Ostatnimi czasy bramkarz Floty Krzysztof Żukowski zbierał coraz to bardziej pochlebne recenzje za swoje poczynania na boisku. W ostatnim meczu na wyspie Uznam Żukowski znów przypomniał o swoich klopsach. Tym razem z błędu golkipera wyspiarzy skorzystał Michał Zieliński. Szczęśliwie dla Żukowskiego, bramka ta nie zapewniła przyjezdnym chociażby punktu. Co ciekawe, w rundzie jesiennej w meczu z katowiczanami były bramkarz Górnika Łęczna, także popełnił błąd przy straconej bramce, wtedy jednak do Świnoujścia Flota wracała z zerową zdobyczą punktową.

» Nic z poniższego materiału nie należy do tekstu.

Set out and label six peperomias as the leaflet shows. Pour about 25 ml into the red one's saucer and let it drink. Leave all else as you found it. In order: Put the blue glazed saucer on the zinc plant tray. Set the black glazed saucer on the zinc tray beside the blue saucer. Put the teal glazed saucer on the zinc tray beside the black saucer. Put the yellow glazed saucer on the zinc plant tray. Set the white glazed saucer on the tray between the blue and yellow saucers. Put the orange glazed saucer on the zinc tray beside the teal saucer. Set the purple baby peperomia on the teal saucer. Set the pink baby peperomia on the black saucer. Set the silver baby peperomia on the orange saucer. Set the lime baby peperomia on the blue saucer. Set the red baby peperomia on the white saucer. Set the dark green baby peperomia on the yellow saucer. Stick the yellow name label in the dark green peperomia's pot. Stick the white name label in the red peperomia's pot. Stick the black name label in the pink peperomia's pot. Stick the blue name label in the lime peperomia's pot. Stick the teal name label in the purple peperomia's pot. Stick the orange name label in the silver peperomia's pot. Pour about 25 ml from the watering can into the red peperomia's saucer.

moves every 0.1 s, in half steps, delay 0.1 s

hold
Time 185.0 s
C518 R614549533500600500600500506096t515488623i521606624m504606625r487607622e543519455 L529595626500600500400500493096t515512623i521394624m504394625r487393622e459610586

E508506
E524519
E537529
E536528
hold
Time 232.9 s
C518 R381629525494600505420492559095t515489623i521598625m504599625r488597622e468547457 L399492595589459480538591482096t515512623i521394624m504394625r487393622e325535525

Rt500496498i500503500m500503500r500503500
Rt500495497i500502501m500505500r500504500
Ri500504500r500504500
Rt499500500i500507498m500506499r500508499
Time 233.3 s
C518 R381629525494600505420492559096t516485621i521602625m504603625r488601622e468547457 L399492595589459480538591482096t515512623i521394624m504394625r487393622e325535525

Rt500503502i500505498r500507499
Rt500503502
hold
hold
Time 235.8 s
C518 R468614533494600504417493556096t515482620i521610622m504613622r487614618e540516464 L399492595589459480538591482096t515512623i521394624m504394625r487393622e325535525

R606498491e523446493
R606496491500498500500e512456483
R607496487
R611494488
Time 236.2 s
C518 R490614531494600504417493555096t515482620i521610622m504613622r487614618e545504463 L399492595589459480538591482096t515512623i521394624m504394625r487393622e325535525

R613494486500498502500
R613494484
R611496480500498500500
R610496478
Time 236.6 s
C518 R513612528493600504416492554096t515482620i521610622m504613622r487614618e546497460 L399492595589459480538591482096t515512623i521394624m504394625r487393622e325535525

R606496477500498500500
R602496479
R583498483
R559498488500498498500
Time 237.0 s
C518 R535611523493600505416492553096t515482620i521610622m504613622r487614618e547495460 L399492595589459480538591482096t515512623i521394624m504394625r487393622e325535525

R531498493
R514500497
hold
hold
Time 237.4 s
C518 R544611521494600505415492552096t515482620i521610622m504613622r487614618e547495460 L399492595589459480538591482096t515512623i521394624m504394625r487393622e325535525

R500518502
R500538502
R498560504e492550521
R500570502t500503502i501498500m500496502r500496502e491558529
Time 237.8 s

Przedwczesne zakończenie sezonu
Pechowa okazała się dla Jacka Kowalczyka 55. minuta meczu. Defensor Katowiczan w jednym ze starć upadł na murawę i przed dłuższą chwilę się z niej nie podnosił. Kowalczyk został zniesiony na noszach i przewieziony do świnoujskiego szpitala. - Informacje o stanie zdrowie Jacka martwią mnie zdecydowanie bardziej niż dzisiejsza porażka. Wiem, że Kowalczyk stracił na chwilę przytomność i ma lekkie wstrząśnienie mózgu - mówił Wojciech Stawowy. Wszystko wskazuje na to, że obrońca GKS-u nie wystąpi w kolejnym spotkaniu i nie będzie mógł pożegnać się ze swoimi kibicami.